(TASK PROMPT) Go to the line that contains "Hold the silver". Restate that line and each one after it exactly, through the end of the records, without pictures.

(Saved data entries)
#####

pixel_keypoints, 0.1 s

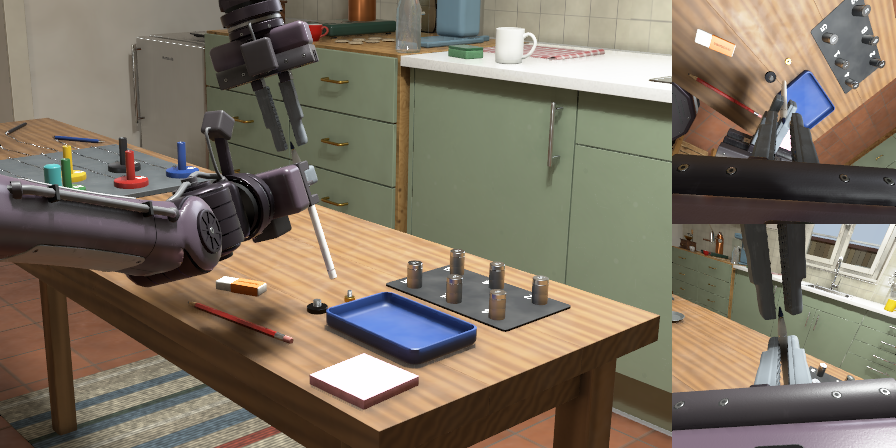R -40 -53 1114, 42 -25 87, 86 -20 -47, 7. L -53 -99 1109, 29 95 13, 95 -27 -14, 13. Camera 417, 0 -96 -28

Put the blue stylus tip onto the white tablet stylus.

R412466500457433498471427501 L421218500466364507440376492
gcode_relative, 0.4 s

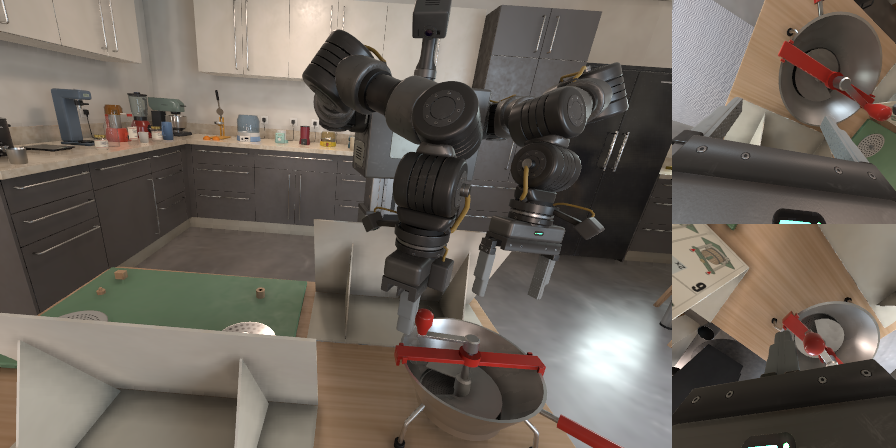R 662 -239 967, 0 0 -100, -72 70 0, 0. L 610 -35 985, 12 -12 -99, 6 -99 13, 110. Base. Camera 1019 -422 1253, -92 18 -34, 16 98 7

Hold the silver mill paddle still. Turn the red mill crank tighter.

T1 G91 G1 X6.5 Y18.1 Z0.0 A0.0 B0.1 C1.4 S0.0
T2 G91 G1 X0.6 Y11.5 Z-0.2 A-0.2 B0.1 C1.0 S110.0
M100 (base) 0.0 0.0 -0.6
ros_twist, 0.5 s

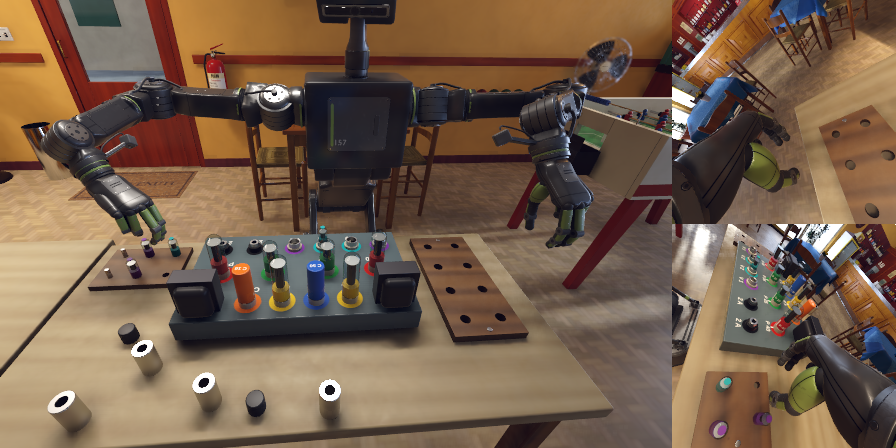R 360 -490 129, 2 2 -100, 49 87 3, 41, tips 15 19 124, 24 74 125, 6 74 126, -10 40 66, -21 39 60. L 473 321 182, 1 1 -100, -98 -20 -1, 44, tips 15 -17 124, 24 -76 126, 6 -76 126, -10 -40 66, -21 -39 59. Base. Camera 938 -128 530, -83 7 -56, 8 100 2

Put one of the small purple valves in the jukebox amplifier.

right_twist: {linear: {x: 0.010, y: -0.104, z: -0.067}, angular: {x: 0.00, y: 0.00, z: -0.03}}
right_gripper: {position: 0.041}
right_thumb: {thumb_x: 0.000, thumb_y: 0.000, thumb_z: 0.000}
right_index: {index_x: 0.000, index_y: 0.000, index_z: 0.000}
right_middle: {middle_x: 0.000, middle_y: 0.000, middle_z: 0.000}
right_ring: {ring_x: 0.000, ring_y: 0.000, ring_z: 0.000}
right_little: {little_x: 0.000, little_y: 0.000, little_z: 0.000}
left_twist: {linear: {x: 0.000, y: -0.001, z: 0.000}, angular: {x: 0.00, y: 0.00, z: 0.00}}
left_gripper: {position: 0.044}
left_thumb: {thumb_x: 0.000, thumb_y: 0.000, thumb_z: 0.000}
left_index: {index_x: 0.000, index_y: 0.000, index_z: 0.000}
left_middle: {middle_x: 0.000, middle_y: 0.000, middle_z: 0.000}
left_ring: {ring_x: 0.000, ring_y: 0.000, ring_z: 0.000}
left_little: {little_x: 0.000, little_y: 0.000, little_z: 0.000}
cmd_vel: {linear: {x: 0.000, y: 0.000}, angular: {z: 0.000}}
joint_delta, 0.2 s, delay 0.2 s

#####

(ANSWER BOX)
Hold the silver mill paddle still. Turn the red mill crank tighter.

T1 G91 G1 X6.5 Y18.1 Z0.0 A0.0 B0.1 C1.4 S0.0
T2 G91 G1 X0.6 Y11.5 Z-0.2 A-0.2 B0.1 C1.0 S110.0
M100 (base) 0.0 0.0 -0.6
ros_twist, 0.5 s

R 360 -490 129, 2 2 -100, 49 87 3, 41, tips 15 19 124, 24 74 125, 6 74 126, -10 40 66, -21 39 60. L 473 321 182, 1 1 -100, -98 -20 -1, 44, tips 15 -17 124, 24 -76 126, 6 -76 126, -10 -40 66, -21 -39 59. Base. Camera 938 -128 530, -83 7 -56, 8 100 2

Put one of the small purple valves in the jukebox amplifier.

right_twist: {linear: {x: 0.010, y: -0.104, z: -0.067}, angular: {x: 0.00, y: 0.00, z: -0.03}}
right_gripper: {position: 0.041}
right_thumb: {thumb_x: 0.000, thumb_y: 0.000, thumb_z: 0.000}
right_index: {index_x: 0.000, index_y: 0.000, index_z: 0.000}
right_middle: {middle_x: 0.000, middle_y: 0.000, middle_z: 0.000}
right_ring: {ring_x: 0.000, ring_y: 0.000, ring_z: 0.000}
right_little: {little_x: 0.000, little_y: 0.000, little_z: 0.000}
left_twist: {linear: {x: 0.000, y: -0.001, z: 0.000}, angular: {x: 0.00, y: 0.00, z: 0.00}}
left_gripper: {position: 0.044}
left_thumb: {thumb_x: 0.000, thumb_y: 0.000, thumb_z: 0.000}
left_index: {index_x: 0.000, index_y: 0.000, index_z: 0.000}
left_middle: {middle_x: 0.000, middle_y: 0.000, middle_z: 0.000}
left_ring: {ring_x: 0.000, ring_y: 0.000, ring_z: 0.000}
left_little: {little_x: 0.000, little_y: 0.000, little_z: 0.000}
cmd_vel: {linear: {x: 0.000, y: 0.000}, angular: {z: 0.000}}
joint_delta, 0.2 s, delay 0.2 s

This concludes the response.